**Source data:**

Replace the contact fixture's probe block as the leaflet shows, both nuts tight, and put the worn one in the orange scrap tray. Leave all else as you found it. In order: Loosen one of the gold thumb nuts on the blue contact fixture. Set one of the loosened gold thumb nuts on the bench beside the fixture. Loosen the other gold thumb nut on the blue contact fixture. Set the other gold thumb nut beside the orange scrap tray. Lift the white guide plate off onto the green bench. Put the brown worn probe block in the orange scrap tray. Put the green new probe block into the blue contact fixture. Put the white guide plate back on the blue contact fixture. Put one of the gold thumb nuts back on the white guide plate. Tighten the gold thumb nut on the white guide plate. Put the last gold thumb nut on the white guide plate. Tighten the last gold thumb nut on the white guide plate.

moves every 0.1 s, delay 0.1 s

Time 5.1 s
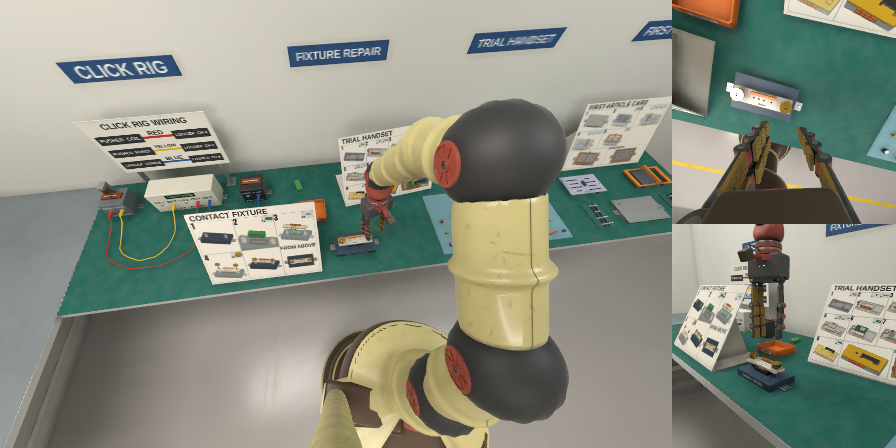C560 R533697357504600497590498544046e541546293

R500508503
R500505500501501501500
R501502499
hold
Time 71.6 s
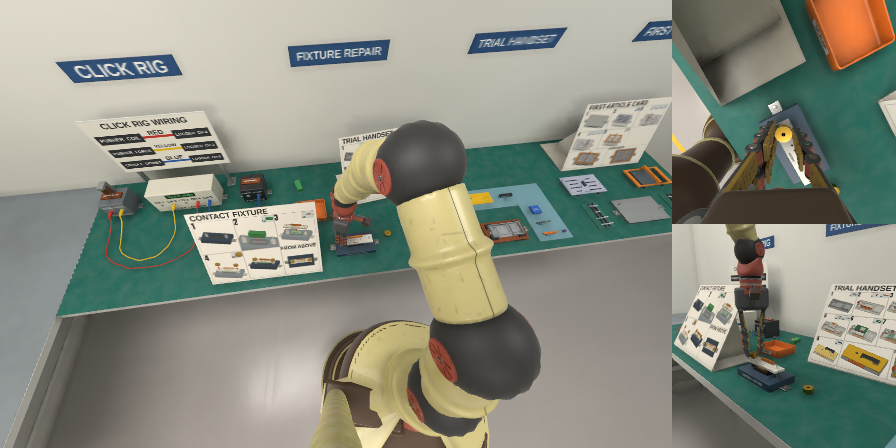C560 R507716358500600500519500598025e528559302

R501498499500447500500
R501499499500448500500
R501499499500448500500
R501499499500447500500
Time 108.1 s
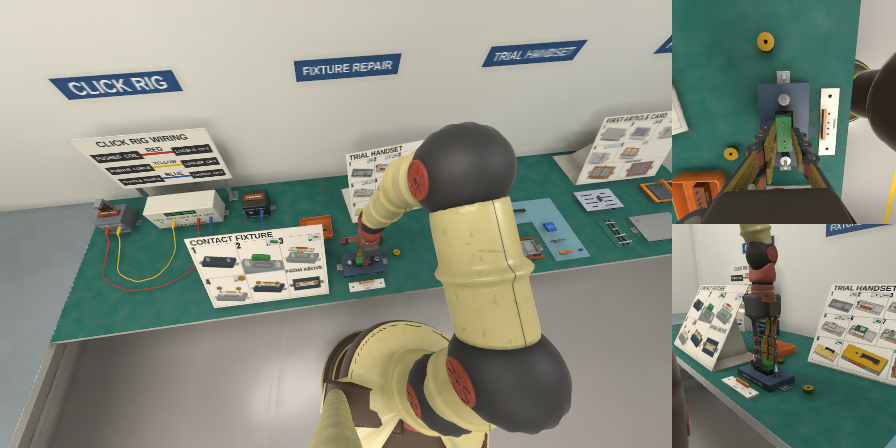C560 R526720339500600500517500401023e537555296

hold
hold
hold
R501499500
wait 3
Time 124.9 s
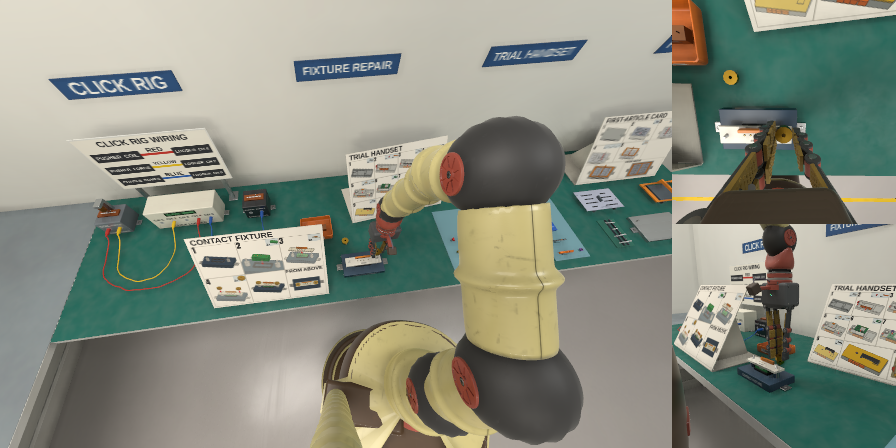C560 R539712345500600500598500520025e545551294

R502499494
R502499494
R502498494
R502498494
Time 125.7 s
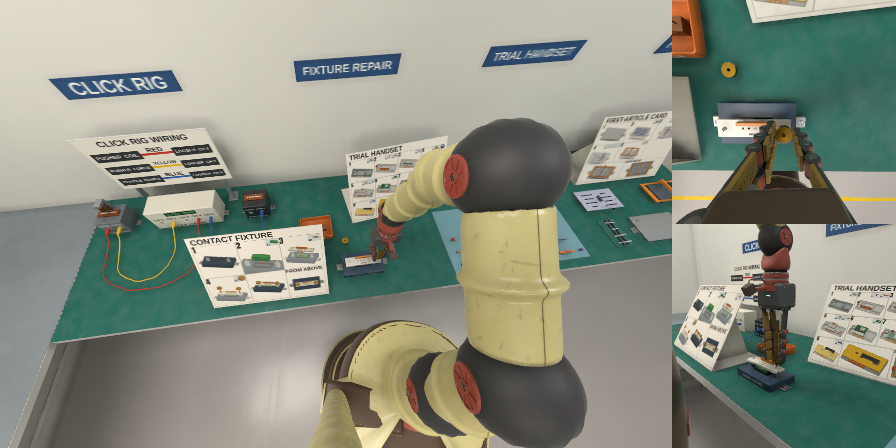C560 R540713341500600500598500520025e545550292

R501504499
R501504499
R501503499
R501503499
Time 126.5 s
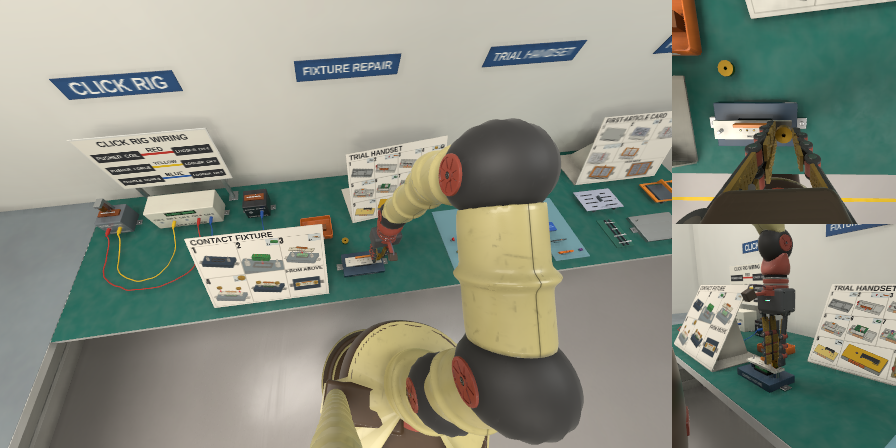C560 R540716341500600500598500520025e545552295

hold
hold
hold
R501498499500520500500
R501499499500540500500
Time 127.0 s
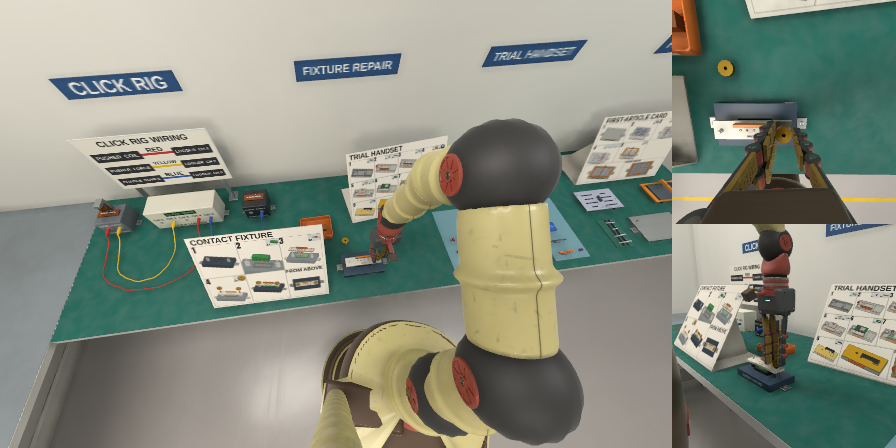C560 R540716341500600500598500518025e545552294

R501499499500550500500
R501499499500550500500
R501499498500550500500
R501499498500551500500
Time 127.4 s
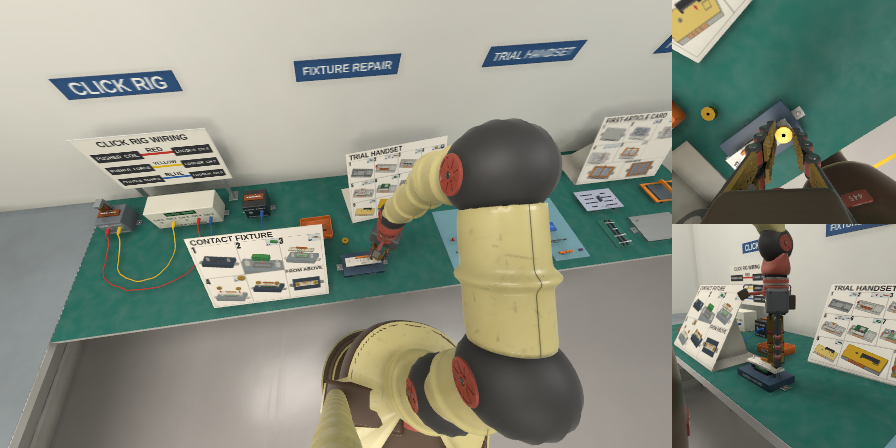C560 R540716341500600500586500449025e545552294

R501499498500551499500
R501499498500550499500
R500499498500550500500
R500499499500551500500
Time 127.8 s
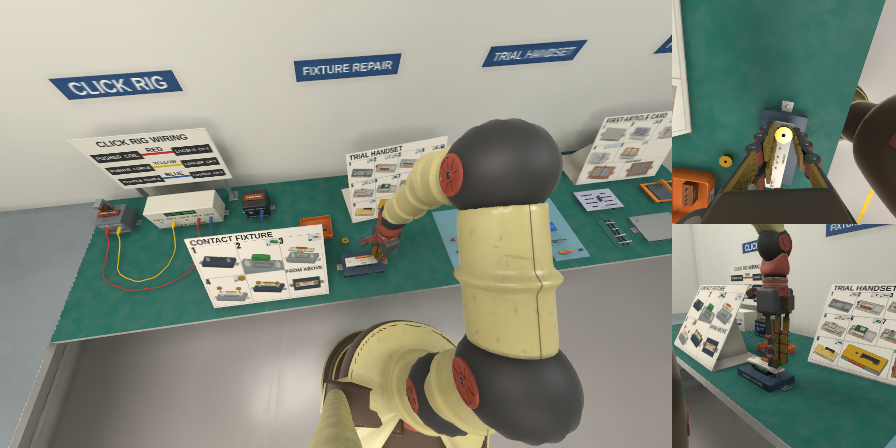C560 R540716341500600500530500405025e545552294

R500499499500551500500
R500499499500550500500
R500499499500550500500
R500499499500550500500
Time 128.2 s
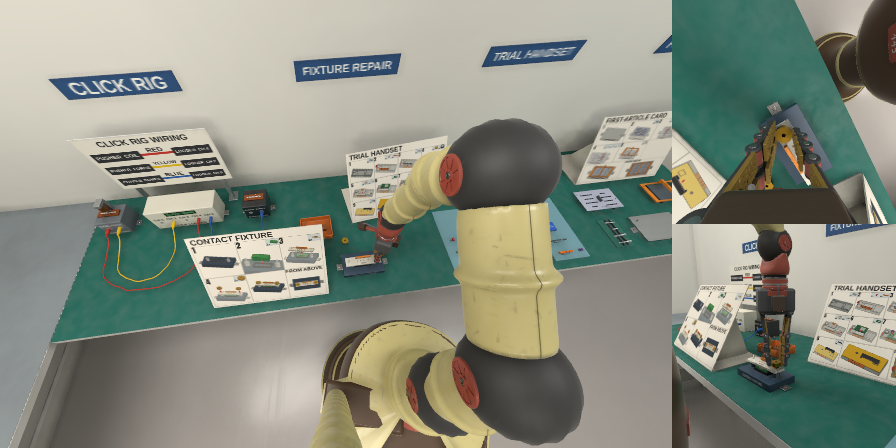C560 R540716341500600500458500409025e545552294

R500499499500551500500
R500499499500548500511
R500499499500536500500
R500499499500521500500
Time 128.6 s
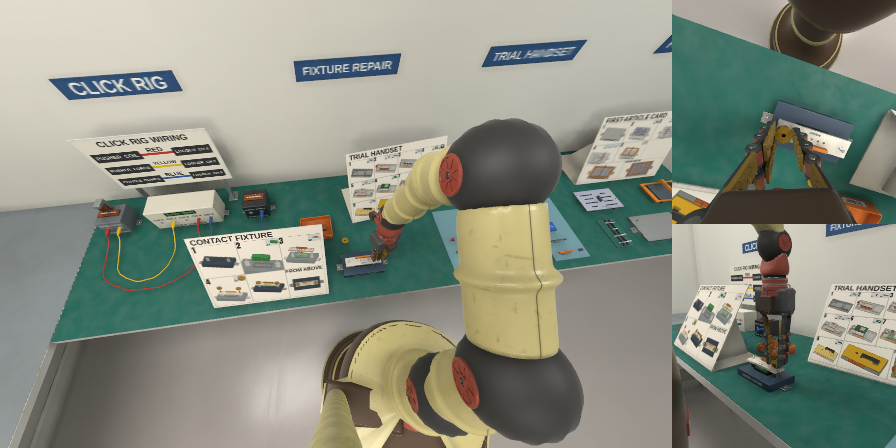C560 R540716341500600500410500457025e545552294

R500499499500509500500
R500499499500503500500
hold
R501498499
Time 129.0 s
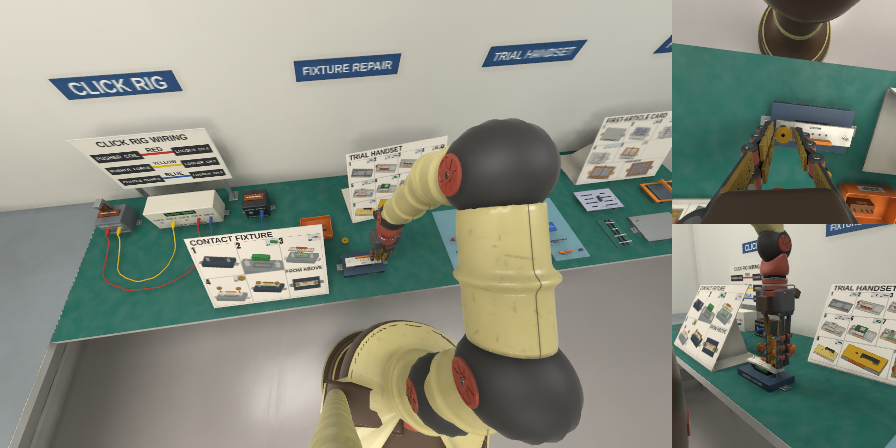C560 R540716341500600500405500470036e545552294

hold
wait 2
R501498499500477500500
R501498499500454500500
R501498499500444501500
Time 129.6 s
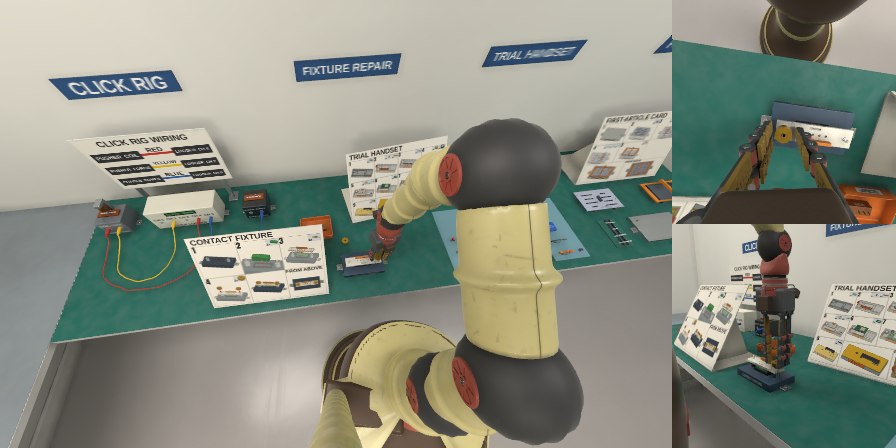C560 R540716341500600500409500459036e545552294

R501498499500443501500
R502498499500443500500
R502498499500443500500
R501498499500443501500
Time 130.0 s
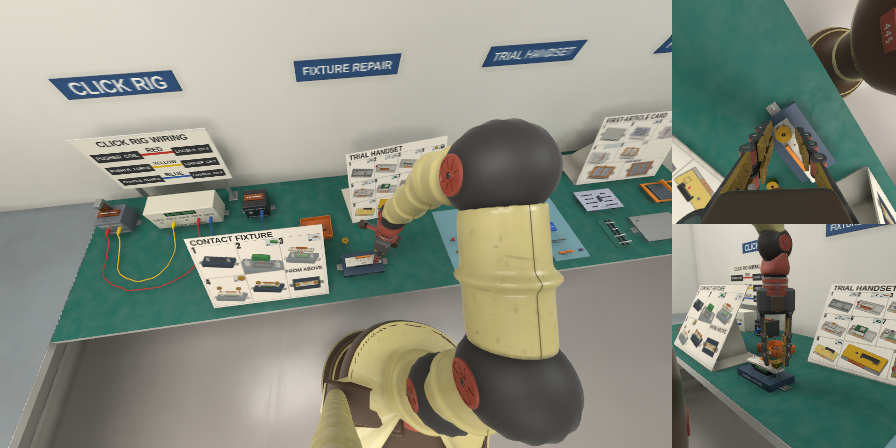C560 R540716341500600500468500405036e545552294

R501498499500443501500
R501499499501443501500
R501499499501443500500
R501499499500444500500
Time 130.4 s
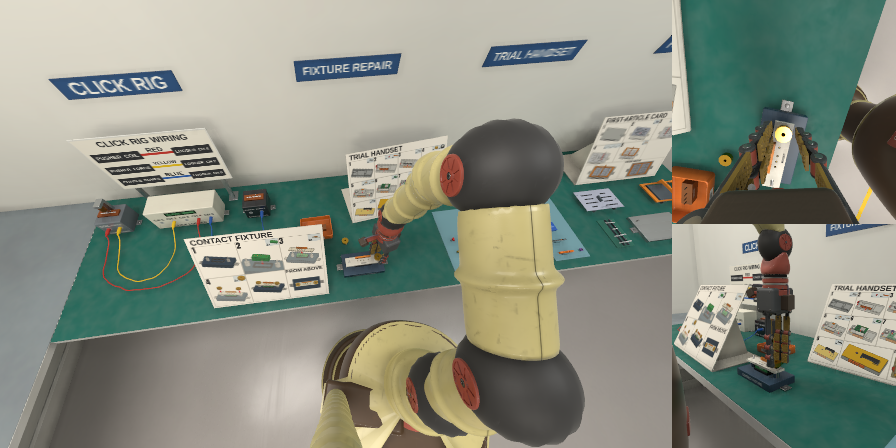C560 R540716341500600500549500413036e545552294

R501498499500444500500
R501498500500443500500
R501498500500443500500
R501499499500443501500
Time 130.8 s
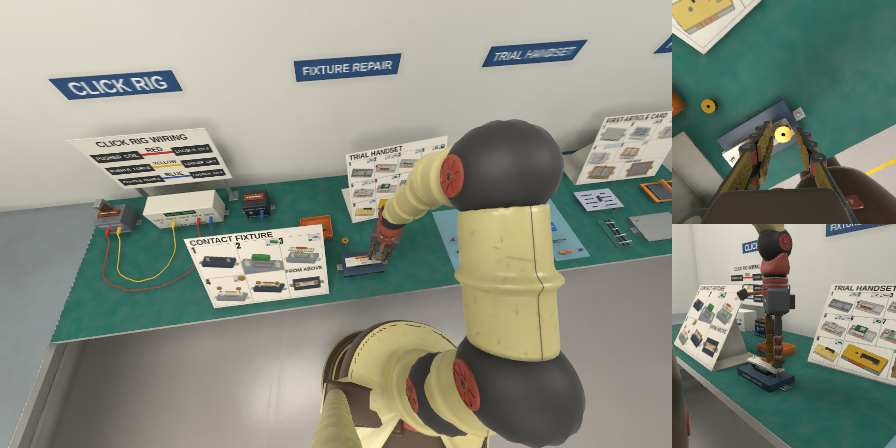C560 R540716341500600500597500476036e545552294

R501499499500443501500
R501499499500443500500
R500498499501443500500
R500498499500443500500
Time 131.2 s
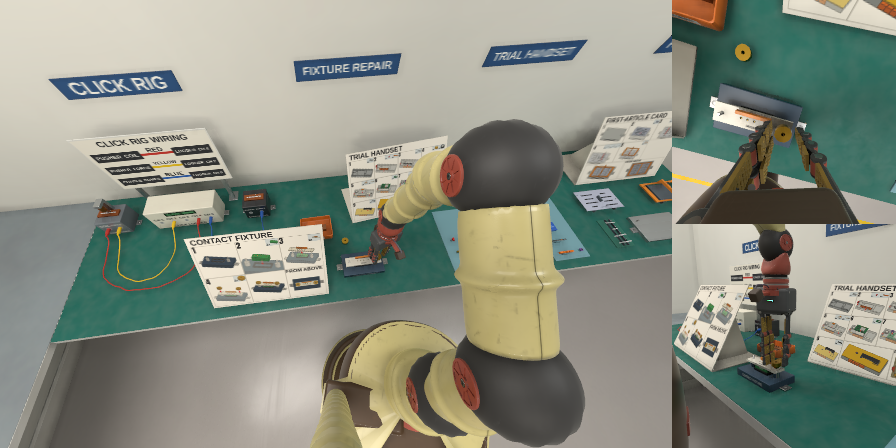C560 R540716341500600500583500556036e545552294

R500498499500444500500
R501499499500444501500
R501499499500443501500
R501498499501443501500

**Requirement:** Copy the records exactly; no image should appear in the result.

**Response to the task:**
Replace the contact fixture's probe block as the leaflet shows, both nuts tight, and put the worn one in the orange scrap tray. Leave all else as you found it. In order: Loosen one of the gold thumb nuts on the blue contact fixture. Set one of the loosened gold thumb nuts on the bench beside the fixture. Loosen the other gold thumb nut on the blue contact fixture. Set the other gold thumb nut beside the orange scrap tray. Lift the white guide plate off onto the green bench. Put the brown worn probe block in the orange scrap tray. Put the green new probe block into the blue contact fixture. Put the white guide plate back on the blue contact fixture. Put one of the gold thumb nuts back on the white guide plate. Tighten the gold thumb nut on the white guide plate. Put the last gold thumb nut on the white guide plate. Tighten the last gold thumb nut on the white guide plate.

moves every 0.1 s, delay 0.1 s

Time 5.1 s
C560 R533697357504600497590498544046e541546293

R500508503
R500505500501501501500
R501502499
hold
Time 71.6 s
C560 R507716358500600500519500598025e528559302

R501498499500447500500
R501499499500448500500
R501499499500448500500
R501499499500447500500
Time 108.1 s
C560 R526720339500600500517500401023e537555296

hold
hold
hold
R501499500
wait 3
Time 124.9 s
C560 R539712345500600500598500520025e545551294

R502499494
R502499494
R502498494
R502498494
Time 125.7 s
C560 R540713341500600500598500520025e545550292

R501504499
R501504499
R501503499
R501503499
Time 126.5 s
C560 R540716341500600500598500520025e545552295

hold
hold
hold
R501498499500520500500
R501499499500540500500
Time 127.0 s
C560 R540716341500600500598500518025e545552294

R501499499500550500500
R501499499500550500500
R501499498500550500500
R501499498500551500500
Time 127.4 s
C560 R540716341500600500586500449025e545552294

R501499498500551499500
R501499498500550499500
R500499498500550500500
R500499499500551500500
Time 127.8 s
C560 R540716341500600500530500405025e545552294

R500499499500551500500
R500499499500550500500
R500499499500550500500
R500499499500550500500
Time 128.2 s
C560 R540716341500600500458500409025e545552294

R500499499500551500500
R500499499500548500511
R500499499500536500500
R500499499500521500500
Time 128.6 s
C560 R540716341500600500410500457025e545552294

R500499499500509500500
R500499499500503500500
hold
R501498499
Time 129.0 s
C560 R540716341500600500405500470036e545552294

hold
wait 2
R501498499500477500500
R501498499500454500500
R501498499500444501500
Time 129.6 s
C560 R540716341500600500409500459036e545552294

R501498499500443501500
R502498499500443500500
R502498499500443500500
R501498499500443501500
Time 130.0 s
C560 R540716341500600500468500405036e545552294

R501498499500443501500
R501499499501443501500
R501499499501443500500
R501499499500444500500
Time 130.4 s
C560 R540716341500600500549500413036e545552294

R501498499500444500500
R501498500500443500500
R501498500500443500500
R501499499500443501500
Time 130.8 s
C560 R540716341500600500597500476036e545552294

R501499499500443501500
R501499499500443500500
R500498499501443500500
R500498499500443500500
Time 131.2 s
C560 R540716341500600500583500556036e545552294

R500498499500444500500
R501499499500444501500
R501499499500443501500
R501498499501443501500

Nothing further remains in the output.